Je n'ai pas la prétention de régler la question, et je suis sûr qu'après avoir lu mon article chacun couchera sur ses positions ... et sur son tapis de sol ... cousu ou non !

Mais, puisqu'on a bien voulu me demander mon avis, c'est avec plaisir que je le fais, étant bien entendu que j'exprime mon opinion personnelle, mais que j'admets très bien que l'on soit d'un avis contraire.

À l'apparition des tapis de sol cousus — car ces derniers sont beaucoup plus récents que les autres, — ce fut, de la part des campeuses principalement, un engouement très vif. « Bravo ! dirent-elles, voilà la meilleure solution pour éviter les fourmis et autres petites bêtes ... Quelle impression de confort ! Et puis on est plus sûr, en cas d'orage, de n'avoir pas sa tente inondée ! »

« Bravo ! dirent les campeurs, la tente est bien plus vite montée : on fixe les coins du tapis de sol, on met le mât. Il n'y a plus qu'à fixer les tendeurs, et la tente est prête. Quelle économie de temps ! »

Je dois vous dire que moi-même qui, depuis des années, avais des tapis de sol indépendants, j'ai examiné la nouveauté avec intérêt ; j'ai même essayé une tente ainsi équipée. Je n'ai pas été convaincu ...

Pour moi, il n'est qu'un cas où le tapis de sol cousu présente un avantage certain ; c'est celui du camping sur neige, et encore à condition d'avoir un tapis de sol en cuvette. J'ajouterai même que, bien avant qu'on lance le tapis de sol cousu sur les tentes ordinaires, les tentes spéciales pour neige en possédaient. J'ai campé sous une tente semblable dès 1930.

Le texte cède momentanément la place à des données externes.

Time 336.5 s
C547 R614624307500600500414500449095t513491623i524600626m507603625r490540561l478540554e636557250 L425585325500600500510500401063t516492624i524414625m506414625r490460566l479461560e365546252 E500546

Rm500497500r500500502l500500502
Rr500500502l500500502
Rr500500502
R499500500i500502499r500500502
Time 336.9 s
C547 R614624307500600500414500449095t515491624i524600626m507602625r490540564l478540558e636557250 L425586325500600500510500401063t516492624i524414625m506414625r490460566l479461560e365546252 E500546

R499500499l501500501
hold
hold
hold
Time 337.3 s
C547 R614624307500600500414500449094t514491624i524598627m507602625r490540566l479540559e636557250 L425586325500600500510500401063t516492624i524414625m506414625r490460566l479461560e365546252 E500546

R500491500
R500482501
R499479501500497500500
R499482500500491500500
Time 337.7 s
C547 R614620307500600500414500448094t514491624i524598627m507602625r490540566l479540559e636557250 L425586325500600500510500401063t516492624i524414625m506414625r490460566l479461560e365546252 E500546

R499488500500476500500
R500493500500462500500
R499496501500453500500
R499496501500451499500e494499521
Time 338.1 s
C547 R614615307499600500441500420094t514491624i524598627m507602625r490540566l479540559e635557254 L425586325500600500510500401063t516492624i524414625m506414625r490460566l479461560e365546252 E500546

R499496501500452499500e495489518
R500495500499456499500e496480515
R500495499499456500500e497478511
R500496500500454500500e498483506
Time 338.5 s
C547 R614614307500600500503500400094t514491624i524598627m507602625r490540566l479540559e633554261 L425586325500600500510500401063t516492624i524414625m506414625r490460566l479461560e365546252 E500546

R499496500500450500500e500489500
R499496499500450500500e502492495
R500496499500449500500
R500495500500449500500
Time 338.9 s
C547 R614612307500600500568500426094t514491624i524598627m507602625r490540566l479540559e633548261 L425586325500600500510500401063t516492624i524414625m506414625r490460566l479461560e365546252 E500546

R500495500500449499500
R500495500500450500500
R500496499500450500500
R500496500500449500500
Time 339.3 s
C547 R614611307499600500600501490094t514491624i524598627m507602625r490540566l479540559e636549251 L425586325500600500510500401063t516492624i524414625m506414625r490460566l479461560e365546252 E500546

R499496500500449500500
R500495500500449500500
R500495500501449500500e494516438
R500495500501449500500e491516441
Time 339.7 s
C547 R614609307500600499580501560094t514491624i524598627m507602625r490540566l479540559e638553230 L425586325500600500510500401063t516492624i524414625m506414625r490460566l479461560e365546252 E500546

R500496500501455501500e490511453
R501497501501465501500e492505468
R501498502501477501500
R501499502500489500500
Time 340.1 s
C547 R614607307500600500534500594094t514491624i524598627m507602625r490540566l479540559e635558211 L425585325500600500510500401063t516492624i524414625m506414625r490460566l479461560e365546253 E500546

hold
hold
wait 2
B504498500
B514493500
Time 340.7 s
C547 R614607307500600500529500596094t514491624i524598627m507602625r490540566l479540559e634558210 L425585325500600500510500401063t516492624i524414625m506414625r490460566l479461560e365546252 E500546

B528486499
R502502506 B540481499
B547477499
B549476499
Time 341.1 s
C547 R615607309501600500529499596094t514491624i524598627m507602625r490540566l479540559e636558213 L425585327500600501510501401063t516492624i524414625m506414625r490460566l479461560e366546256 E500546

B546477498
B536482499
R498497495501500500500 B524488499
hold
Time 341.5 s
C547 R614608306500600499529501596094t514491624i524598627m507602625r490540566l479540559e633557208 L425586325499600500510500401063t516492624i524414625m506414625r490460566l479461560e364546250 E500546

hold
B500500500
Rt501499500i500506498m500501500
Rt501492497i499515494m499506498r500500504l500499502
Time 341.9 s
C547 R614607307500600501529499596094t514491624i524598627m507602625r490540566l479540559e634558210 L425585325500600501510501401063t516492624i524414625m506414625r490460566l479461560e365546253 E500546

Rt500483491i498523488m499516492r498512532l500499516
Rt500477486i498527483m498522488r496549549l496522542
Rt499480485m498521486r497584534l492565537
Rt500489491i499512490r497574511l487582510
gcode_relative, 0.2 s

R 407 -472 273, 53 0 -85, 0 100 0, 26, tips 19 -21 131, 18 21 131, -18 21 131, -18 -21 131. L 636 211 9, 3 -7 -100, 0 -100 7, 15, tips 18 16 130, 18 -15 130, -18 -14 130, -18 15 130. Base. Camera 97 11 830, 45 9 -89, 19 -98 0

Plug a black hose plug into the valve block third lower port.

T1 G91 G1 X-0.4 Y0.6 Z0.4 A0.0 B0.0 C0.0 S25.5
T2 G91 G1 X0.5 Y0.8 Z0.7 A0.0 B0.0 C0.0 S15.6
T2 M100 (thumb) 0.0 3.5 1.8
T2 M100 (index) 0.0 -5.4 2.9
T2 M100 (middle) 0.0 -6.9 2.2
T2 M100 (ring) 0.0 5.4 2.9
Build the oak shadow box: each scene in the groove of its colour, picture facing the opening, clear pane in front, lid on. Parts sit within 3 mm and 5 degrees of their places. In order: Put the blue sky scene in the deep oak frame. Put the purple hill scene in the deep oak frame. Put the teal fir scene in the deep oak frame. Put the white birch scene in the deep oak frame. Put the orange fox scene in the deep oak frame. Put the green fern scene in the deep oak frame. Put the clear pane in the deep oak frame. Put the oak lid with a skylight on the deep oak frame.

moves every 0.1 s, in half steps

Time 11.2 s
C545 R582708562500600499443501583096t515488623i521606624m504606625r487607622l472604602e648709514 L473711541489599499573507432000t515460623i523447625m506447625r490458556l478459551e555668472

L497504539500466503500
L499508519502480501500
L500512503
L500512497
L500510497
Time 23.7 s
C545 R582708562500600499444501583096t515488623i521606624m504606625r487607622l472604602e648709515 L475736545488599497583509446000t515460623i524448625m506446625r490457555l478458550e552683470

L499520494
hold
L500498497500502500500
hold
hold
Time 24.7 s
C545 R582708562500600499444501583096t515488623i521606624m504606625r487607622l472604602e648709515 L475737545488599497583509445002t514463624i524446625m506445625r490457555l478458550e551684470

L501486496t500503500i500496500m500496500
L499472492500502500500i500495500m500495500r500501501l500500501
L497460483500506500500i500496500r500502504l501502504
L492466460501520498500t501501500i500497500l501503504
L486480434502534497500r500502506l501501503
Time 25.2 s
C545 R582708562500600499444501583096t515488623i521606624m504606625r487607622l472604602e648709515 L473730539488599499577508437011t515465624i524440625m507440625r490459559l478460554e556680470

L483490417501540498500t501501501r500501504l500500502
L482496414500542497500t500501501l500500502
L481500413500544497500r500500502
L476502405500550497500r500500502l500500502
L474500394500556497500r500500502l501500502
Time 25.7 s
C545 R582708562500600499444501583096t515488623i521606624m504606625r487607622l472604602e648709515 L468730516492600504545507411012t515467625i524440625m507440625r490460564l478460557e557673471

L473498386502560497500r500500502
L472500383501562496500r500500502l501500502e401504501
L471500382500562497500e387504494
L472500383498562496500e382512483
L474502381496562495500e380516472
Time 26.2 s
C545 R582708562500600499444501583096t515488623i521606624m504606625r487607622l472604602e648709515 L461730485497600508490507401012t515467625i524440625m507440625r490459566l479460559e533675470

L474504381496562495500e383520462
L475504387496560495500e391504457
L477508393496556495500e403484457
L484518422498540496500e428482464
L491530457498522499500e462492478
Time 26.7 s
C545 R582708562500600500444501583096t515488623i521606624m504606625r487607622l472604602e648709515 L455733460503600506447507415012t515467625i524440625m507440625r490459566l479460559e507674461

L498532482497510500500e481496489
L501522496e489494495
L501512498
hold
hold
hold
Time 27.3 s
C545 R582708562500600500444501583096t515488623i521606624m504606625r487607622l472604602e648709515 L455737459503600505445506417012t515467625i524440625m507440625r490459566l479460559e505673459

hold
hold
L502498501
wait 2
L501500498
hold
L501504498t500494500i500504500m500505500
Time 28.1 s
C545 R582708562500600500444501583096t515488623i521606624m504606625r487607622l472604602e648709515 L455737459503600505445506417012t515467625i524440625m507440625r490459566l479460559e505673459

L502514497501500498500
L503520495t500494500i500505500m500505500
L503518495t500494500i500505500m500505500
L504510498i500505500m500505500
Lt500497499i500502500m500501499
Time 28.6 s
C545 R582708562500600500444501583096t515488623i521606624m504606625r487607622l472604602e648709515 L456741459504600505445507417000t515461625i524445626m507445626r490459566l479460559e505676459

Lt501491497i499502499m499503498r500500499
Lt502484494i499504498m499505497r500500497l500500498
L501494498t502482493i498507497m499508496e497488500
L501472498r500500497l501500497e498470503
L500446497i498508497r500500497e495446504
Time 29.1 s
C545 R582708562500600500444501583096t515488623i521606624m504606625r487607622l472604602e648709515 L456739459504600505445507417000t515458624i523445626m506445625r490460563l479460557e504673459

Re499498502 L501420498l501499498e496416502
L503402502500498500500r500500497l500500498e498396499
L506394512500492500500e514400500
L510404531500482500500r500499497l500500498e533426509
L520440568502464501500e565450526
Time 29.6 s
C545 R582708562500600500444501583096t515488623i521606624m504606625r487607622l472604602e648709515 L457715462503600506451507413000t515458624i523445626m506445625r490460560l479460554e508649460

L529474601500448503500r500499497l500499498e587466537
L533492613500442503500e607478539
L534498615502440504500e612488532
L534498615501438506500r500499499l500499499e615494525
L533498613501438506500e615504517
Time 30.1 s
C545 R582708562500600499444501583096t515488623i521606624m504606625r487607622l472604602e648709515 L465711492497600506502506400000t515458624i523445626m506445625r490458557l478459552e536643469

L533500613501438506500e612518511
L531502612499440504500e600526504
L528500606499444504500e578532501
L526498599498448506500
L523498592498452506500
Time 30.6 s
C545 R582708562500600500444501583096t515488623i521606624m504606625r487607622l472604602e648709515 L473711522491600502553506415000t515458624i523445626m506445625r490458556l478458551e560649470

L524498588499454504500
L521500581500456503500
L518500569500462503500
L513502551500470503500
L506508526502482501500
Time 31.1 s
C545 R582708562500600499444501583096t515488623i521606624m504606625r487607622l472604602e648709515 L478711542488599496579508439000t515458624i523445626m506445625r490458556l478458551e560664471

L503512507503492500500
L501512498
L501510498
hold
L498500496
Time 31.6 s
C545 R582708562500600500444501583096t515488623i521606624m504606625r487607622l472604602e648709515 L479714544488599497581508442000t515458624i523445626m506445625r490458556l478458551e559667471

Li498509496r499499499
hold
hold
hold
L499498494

Dans tous les autres cas, j'ai été et je demeure un partisan du tapis de sol indépendant.

Le principal inconvénient du cousu réside dans le fait qu'on est obligé de plier sa tente à l'intérieur du tapis de sol.

Or, lorsqu'il pleut, le tissu mouillé de la tente vient au contact de la partie sèche du tapis de sol. Le soir, à l'étape suivante, la tente et la partie sur laquelle vous allez vous coucher est humide, sinon trempée. Je ne connais pas de remède à cela.

Prenons, d'autre part, le cas d'un temps pluvieux, et cela ne manque pas en France. Il fait frais. Combien il est agréable alors de faire la popote sous la tente. Une douce chaleur s'y répand qui, avec l'odeur de la soupe qui mijote, vient composer une atmosphère infiniment sympathique, mais gare au tapis de sol ! Aucun réchaud ne l'aime, et tous s'acharnent à le brûler, à le dessécher ou à le roussir ... de plus, un faux mouvement peut faire renverser la marmite et c'est la catastrophe. Le tapis de sol indépendant permet d'éviter cet accident. Il suffira de le dépiqueter près de la porte d'entrée, et aussitôt un rectangle d'herbe apparaît, qui permet de ne plus rien risquer.

Prenons, au contraire, le cas d'un temps chaud tel que l'on en rencontre tant l'été dans la région méditerranéenne ; vous savez, chers amis campeurs, ce que c'est que la chaleur sous une tente, en plein soleil ! Une petite fournaise ! à tel point que, le soir, la chaleur reste sous la tente et que l'on y passe des nuits étouffantes.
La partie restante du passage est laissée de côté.